Federal funding for research and investment in these agencies has resulted in trillions of dollars of economic benefit, resulting in the U.S. being a leading developer of technologies that have transformed our world.

Funding cuts to the DOE pose a threat to our energy system and leadership in energy systems like next-generation grid technology, AI, and clean energy development and manufacturing.

DOE is the largest funder of basic physical science research in the government. The DOE’s Office of Science’s annual budget is $8.2 billion for projects related to critical minerals, quantum computing, enhanced geothermal energy, and artificial intelligence. All are topics that the Trump administration has identified as crucial to U.S. economic competitiveness and “dominance.” Applied technology offices within the DOE – the ones that transform scientific research into commercial applications, like the Manufacturing and Energy Supply Chain Office, Office of Clean Energy Demonstrations, and the Energy Efficiency and Renewable Energy office— have funded projects across industries and sectors. These include the private sector, national labs, and universities, all of whose work has resulted in historically low costs for battery storage, solar photovoltaics, grid components, and critical infrastructure.

These investments have fed into a resurgence of our domestic manufacturing industry across the Rust Belt (Midwest) and the Sunbelt (southern states like Georgia, South Carolina, and Texas). The DOE historically has a positive return on taxpayer investment across its research and development offices. From its start in 1976 through 2015, DOE invested $12 billion in research, development, and deployment in EERE and found that its return yielded $388 billion in economic benefits, or an ROI of over 27% by conservative estimates.

The Building Technologies Office within DOE, which is known for developing energy-saving technologies that save consumers money on their utility bills, has estimated that for every $1 invested in its R&D, it has yielded between $20 and $261 in economic benefits. The benefits of these investments are in the form of job creation, consumer cost savings, and new technologies like horizontal drilling – yes, the technology used for fracking developed through the DOE’s R&D program on natural fracturing.

Given that context, it may be counterintuitive that the same officials touting U.S. leadership in innovation and discovery are proposing the largest financial cuts to DOE in history. The president’s budget request is proposing a 26% cut to non-defense DOE programs. The table below summarizes the cuts, with a heavy focus on programs that have resulted in the development and economic success of new energy technologies, especially clean energy technology.

Changes between Trump’s budget request and the current funding level of DOE offices that fund research and development

Table indicating offices at DOE and the accompanying percent change in their funding

Kelly Fleming

Slashing research and development programs across the DOE, all while Congress rolls back clean energy tax incentives and programs, is not going to solve the nation’s energy emergency. It makes our current challenges even worse.
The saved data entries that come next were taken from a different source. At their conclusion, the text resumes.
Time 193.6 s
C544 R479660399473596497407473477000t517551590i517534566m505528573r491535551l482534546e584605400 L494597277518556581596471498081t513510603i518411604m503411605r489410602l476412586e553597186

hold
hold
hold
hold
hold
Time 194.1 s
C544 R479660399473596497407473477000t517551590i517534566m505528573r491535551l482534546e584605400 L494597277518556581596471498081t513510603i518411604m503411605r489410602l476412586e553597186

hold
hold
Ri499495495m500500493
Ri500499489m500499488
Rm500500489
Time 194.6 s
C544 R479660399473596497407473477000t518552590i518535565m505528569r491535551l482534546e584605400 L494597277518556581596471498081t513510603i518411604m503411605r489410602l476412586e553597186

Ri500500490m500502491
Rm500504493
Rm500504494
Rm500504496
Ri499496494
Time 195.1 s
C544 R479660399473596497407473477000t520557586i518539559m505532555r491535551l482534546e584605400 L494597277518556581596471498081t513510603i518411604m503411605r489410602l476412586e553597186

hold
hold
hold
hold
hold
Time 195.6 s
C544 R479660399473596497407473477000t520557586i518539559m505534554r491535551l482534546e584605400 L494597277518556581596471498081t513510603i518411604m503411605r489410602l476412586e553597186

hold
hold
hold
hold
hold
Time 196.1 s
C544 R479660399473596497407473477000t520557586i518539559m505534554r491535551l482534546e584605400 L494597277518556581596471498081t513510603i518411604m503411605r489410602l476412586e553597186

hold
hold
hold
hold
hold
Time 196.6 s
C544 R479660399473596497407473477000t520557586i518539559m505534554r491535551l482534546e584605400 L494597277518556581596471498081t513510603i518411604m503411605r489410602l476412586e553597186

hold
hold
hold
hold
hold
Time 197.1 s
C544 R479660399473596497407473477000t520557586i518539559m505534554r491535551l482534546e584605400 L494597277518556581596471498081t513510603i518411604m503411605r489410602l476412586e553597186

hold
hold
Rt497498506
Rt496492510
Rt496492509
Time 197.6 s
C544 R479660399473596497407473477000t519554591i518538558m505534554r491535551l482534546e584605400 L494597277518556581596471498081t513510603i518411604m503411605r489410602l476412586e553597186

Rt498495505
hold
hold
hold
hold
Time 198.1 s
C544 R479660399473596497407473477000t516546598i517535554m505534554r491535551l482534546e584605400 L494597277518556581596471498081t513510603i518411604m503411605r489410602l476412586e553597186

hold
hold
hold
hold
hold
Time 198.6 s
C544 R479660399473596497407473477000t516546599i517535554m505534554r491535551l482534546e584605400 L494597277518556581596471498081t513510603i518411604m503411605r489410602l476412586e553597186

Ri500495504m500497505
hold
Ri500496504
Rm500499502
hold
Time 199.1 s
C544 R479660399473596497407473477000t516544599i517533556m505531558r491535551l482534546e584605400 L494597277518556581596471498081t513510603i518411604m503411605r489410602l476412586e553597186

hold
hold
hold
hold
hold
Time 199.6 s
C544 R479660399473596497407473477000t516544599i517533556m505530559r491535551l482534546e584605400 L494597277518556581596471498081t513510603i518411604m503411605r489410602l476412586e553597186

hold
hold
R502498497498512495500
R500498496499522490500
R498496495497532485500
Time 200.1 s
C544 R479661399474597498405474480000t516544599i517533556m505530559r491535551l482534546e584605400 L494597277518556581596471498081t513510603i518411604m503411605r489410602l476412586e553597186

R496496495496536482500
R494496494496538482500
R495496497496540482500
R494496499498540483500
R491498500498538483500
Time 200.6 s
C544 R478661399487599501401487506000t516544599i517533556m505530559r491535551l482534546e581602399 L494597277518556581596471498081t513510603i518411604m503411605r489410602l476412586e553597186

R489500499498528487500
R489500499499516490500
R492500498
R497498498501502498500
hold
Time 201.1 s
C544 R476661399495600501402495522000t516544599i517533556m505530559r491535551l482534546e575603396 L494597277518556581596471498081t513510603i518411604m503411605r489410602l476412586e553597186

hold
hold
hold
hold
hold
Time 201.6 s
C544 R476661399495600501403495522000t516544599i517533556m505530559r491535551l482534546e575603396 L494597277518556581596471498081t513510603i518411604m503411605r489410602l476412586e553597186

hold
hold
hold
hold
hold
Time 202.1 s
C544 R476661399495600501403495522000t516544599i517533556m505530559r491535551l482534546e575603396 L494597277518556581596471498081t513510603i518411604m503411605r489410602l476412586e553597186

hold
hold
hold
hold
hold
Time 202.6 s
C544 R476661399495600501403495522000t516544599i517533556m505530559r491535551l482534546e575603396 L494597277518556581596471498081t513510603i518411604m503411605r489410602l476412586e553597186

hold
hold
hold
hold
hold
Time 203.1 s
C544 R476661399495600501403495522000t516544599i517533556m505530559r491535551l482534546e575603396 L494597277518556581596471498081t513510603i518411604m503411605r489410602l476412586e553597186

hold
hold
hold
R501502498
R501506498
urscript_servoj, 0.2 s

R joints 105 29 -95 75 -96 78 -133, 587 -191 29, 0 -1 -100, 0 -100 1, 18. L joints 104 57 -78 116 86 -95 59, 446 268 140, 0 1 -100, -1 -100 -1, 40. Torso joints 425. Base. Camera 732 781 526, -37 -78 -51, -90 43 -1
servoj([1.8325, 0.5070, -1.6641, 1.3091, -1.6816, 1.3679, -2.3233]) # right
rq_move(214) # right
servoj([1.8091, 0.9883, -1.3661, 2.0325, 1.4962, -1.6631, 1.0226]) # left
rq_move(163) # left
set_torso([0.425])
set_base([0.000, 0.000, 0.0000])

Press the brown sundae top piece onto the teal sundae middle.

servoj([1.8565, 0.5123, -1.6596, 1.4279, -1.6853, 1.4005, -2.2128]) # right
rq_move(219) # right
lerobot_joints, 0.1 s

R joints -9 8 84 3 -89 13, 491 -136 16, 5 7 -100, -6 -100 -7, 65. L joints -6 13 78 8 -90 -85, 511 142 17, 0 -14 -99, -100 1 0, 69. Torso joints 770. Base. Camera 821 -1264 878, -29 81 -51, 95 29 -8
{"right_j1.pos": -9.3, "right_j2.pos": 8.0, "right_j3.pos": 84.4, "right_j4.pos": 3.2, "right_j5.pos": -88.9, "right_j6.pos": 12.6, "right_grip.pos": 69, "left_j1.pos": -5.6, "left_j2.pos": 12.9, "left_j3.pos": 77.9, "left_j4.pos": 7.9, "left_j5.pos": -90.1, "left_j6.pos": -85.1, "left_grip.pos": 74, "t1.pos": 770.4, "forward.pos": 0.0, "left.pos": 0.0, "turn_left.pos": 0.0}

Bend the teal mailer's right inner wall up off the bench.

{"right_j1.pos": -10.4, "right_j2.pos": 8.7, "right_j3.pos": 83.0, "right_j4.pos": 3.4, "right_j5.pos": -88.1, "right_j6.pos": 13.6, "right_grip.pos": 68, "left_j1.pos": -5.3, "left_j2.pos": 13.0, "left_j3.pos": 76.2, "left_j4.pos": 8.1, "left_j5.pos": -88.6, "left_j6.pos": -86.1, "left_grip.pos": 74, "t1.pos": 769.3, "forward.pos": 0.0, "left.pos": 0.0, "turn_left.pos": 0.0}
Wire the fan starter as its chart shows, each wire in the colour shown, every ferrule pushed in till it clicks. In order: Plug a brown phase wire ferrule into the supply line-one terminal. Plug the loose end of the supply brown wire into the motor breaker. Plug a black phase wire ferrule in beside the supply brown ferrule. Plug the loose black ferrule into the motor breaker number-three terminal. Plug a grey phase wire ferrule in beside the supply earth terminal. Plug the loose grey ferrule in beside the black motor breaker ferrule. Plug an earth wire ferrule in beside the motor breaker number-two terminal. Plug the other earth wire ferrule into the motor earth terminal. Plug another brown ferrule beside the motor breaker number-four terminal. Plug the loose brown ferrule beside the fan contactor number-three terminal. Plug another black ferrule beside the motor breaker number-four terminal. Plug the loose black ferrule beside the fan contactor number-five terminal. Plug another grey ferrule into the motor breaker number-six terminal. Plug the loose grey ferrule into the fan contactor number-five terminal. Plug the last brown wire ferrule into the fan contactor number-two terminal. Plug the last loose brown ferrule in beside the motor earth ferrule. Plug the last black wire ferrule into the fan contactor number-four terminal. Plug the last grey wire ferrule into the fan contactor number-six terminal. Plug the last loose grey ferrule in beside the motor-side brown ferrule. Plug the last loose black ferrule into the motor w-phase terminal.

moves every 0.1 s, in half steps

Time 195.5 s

The problems that the aging U.S. power grid faces are already compounded by historically high (and growing) consumer demand – a result of increasingly extreme temperatures and weather events, the explosion of data centers’ energy demand, and the electrification of even more transportation and buildings. Budget cuts and the insistence on using energy derived from fossil fuels may only exacerbate the problems the U.S. is already facing. In fact, defunding scientific research will most likely allow international competitors to slingshot ahead of the U.S. in new technology development and adoption.

If Americans become increasingly reliant on foreign intellectual property and technology, while the domestic grid continues to decay, the national energy emergency is likely to grow even more dire in the years to come.